Pair Corralation between Manitou BF and Accor S

Assuming the 90 days trading horizon Manitou BF is expected to generate 1.08 times less return on investment than Accor S. In addition to that, Manitou BF is 1.62 times more volatile than Accor S A. It trades about 0.17 of its total potential returns per unit of risk. Accor S A is currently generating about 0.29 per unit of volatility. If you would invest  4,368  in Accor S A on September 30, 2024 and sell it today you would earn a total of  307.00  from holding Accor S A or generate 7.03% return on investment over 90 days.
Time Period3 Months [change]
DirectionMoves Against 
StrengthVery Weak
Accuracy100.0%
ValuesDaily Returns

Manitou BF SA  vs.  Accor S A

 Performance 
       Timeline  
Manitou BF SA 

Risk-Adjusted Performance

0 of 100

 
Weak
 
Strong
Very Weak
Over the last 90 days Manitou BF SA has generated negative risk-adjusted returns adding no value to investors with long positions. Despite latest weak performance, the Stock's basic indicators remain strong and the current disturbance on Wall Street may also be a sign of long term gains for the company investors.
Accor S A 

Risk-Adjusted Performance

17 of 100

 
Weak
 
Strong
Solid
Compared to the overall equity markets, risk-adjusted returns on investments in Accor S A are ranked lower than 17 (%) of all global equities and portfolios over the last 90 days. Despite somewhat weak basic indicators, Accor S sustained solid returns over the last few months and may actually be approaching a breakup point.
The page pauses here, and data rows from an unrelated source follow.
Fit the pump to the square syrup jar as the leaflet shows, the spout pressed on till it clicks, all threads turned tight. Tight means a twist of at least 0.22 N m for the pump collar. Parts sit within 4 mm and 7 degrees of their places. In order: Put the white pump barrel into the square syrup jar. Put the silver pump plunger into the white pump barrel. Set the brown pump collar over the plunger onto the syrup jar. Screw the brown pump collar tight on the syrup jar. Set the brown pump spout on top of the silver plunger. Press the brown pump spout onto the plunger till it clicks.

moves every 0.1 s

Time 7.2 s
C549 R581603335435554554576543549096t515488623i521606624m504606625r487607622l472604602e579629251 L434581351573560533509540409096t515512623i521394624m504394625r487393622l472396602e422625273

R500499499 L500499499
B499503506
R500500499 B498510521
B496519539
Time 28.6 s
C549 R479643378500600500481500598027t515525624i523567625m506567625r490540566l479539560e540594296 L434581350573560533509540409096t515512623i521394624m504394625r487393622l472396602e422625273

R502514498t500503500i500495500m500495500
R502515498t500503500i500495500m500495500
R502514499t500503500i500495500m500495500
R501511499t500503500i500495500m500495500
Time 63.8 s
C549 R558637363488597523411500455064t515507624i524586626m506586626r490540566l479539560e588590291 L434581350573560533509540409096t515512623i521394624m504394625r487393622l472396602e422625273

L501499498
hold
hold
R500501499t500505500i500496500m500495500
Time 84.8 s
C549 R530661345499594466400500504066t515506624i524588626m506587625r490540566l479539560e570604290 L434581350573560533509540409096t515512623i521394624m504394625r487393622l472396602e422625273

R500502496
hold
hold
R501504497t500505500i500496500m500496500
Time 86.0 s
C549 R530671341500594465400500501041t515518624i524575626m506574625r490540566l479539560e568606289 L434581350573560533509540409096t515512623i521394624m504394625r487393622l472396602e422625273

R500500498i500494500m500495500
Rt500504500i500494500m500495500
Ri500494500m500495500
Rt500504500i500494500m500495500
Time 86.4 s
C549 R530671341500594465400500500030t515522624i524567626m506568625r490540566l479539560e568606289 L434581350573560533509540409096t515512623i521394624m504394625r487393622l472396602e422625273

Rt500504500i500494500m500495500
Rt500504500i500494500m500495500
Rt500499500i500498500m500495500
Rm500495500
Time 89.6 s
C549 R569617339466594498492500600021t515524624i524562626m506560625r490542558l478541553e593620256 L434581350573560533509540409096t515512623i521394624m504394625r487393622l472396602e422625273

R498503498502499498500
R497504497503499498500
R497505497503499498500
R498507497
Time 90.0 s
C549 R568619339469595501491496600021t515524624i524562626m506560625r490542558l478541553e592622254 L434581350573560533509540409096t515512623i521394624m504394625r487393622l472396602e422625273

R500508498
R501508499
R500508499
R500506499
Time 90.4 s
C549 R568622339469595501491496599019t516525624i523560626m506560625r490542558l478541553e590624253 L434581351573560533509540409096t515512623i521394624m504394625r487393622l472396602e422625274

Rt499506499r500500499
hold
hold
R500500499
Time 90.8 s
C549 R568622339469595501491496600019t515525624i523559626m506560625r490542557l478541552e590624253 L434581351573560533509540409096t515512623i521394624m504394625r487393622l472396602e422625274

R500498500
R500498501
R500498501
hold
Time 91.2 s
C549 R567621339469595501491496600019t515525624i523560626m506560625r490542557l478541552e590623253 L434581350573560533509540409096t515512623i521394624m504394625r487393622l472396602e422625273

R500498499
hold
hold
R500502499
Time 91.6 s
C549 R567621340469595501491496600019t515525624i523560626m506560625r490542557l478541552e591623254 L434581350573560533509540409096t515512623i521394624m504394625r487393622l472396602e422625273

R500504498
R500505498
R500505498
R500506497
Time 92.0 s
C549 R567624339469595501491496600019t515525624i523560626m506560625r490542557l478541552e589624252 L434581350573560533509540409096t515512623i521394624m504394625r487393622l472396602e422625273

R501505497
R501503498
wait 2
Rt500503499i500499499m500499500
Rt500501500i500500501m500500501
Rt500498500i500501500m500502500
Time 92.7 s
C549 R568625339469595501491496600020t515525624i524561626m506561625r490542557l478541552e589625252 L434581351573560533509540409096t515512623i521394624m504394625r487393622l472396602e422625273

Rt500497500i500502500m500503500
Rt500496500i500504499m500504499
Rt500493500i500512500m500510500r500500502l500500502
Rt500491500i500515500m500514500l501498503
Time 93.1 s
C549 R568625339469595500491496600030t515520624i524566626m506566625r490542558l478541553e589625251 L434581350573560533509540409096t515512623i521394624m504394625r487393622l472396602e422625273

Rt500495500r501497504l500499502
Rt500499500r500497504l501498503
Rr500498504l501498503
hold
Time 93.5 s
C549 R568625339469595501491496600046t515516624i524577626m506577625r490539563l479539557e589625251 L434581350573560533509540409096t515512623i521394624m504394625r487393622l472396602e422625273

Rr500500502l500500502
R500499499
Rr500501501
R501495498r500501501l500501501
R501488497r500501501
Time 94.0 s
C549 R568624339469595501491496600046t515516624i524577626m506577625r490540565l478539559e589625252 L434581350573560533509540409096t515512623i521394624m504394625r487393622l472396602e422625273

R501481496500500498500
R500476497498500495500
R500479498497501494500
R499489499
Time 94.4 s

Manitou BF and Accor S Volatility Contrast

   Predicted Return Density   
       Returns  

Pair Trading with Manitou BF and Accor S

The main advantage of trading using opposite Manitou BF and Accor S positions is that it hedges away some unsystematic risk. Because of two separate transactions, even if Manitou BF position performs unexpectedly, Accor S can make up some of the losses. Pair trading also minimizes risk from directional movements in the market. For example, if an entire industry or sector drops because of unexpected headlines, the short position in Accor S will offset losses from the drop in Accor S's long position.
The idea behind Manitou BF SA and Accor S A pairs trading is to make the combined position market-neutral, meaning the overall market's direction will not affect its win or loss (or potential downside or upside). This can be achieved by designing a pairs trade with two highly correlated stocks or equities that operate in a similar space or sector, making it possible to obtain profits through simple and relatively low-risk investment.
Check out your portfolio center.
Note that this page's information should be used as a complementary analysis to find the right mix of equity instruments to add to your existing portfolios or create a brand new portfolio. You can also try the Volatility Analysis module to get historical volatility and risk analysis based on latest market data.